Enzia Diaries: Pursuing Outcomes for Impact
Enzia Diaries: Pursuing Outcomes for Impact
BY
Namita Dalmia & Karuna Jain
Jan 25, 2022

At Enzia, we envision a world where people have access to learning and productive work, the ability to stay healthy and a clean environment to prosper in. The three sectors - healthcare, education and environment - play a fundamental role.. However, all three sectors have been struggling with large, systemic issues over decades which manifest as “outcomes gaps”. These gaps occur when actual outcomes are not at par with the desired/intended outcomes i.e., they fall short of reaching the optimal state. 

Why outcomes matter

Organizations are fundamentally built to solve problems and provide services and products that better the lives of their customers. Hence, pursuing customer outcomes is a holy grail for any company or industry. 

In the fundamental sectors of healthcare, education and environment, we can argue that they matter even more. Here, they lead to core impact on the customers’ lives, often with a cascading effect on their immediate ecosystems. E.g., an upskilling platform for women improves employability and career prospects for an individual woman, and at the same time elevates chances of higher household income and standard of living for her entire family.

An outcomes-focused approach also enables a company to build better organisational culture. Defining outcomes clearly plays a strong role in aligning people, giving them a common goal - or rather, a mission, given the fundamentality of the impact(s) these outcomes bring - to pursue with inspiration.

Further, contrary to conventional belief, focus on ensuring customer outcomes is fundamental to better financial success of the company.
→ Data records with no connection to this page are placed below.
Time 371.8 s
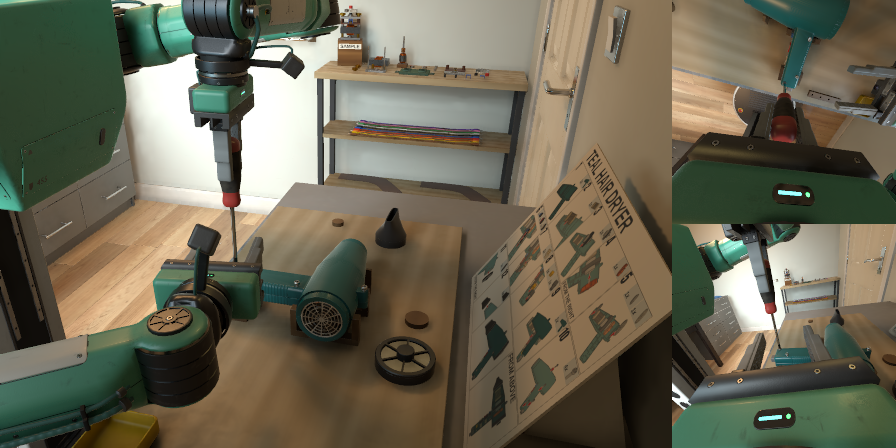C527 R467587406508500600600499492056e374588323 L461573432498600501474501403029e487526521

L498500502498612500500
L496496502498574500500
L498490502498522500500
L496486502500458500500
Companies that focus on customer outcomes early on are able to build better customer value propositions in terms of satisfaction, access and affordability. By regularly analysing the data on these parameters, companies can gain the right strategic and operational insights, which can further help them improve their product/service for better customer experience. Happy customers lead to more customers, i.e., companies that build their brands on customer success attract even more customers organically, driving down acquisition costs, boosting revenue, and eventually becoming profitable.

The top offline education and health institutions speak for their reputation and credibility. Time and again, they have demonstrated outcomes: students have achieved their dreams and patients have become healthier. Most of the new age businesses in healthcare, education and even environment, who are yet to prove such outcomes for their customers, could take a leaf out of their book. For purpose-driven companies in these spaces, defining and measuring their ultimate outcomes – learning & employment outcomes, patient outcomes or general health outcomes, reduced GHG emissions – are key to realizing their mission and vision.

The challenges

Defining and measuring customer outcomes are easier said than done. Especially in healthcare, education and environment, one of the biggest challenges is that many outcomes are multidimensional, intangible and cascading. They also often lead to unintended effects on other sectors, sections of society, and geographies. Further, especially for early-stage companies, measurement is both time- and resource-intensive, and thus difficult to achieve in a consistent manner.

Companies need to sift through the various outcomes of their product/service and identify which of them can be long-term, commercially viable, and bring tangible value to the company. This process can be an uphill journey. It is important that collaborators in the start-up ecosystem acknowledge these issues and come together to address them.  

Our approach

At Enzia, we partner with companies at early stages thus taking bold bets, informed by our thesis-driven and outcomes-based approach. Our approach sharply focuses on customer-centricity and customer-outcomes juxtaposed with the size of opportunity. We thus identify the right business models that have the potential to not only be large but also long-lasting. and help them inculcate the outcomes-based approach in their product/service and organisational culture early on. 

We do this through two broad actions – a) we help our portfolio companies identify their north star metric and b) we build the tools and frameworks for measurement, course correction and achievement of the right parameters along their lifecycle. The results are evident: high customer acquisition and retention rates, consistently positive customer feedback, and in some cases, customers’ interests in investing in the company itself. In this series, we pause to take a look at their journeys to customer success so far, and what lies ahead.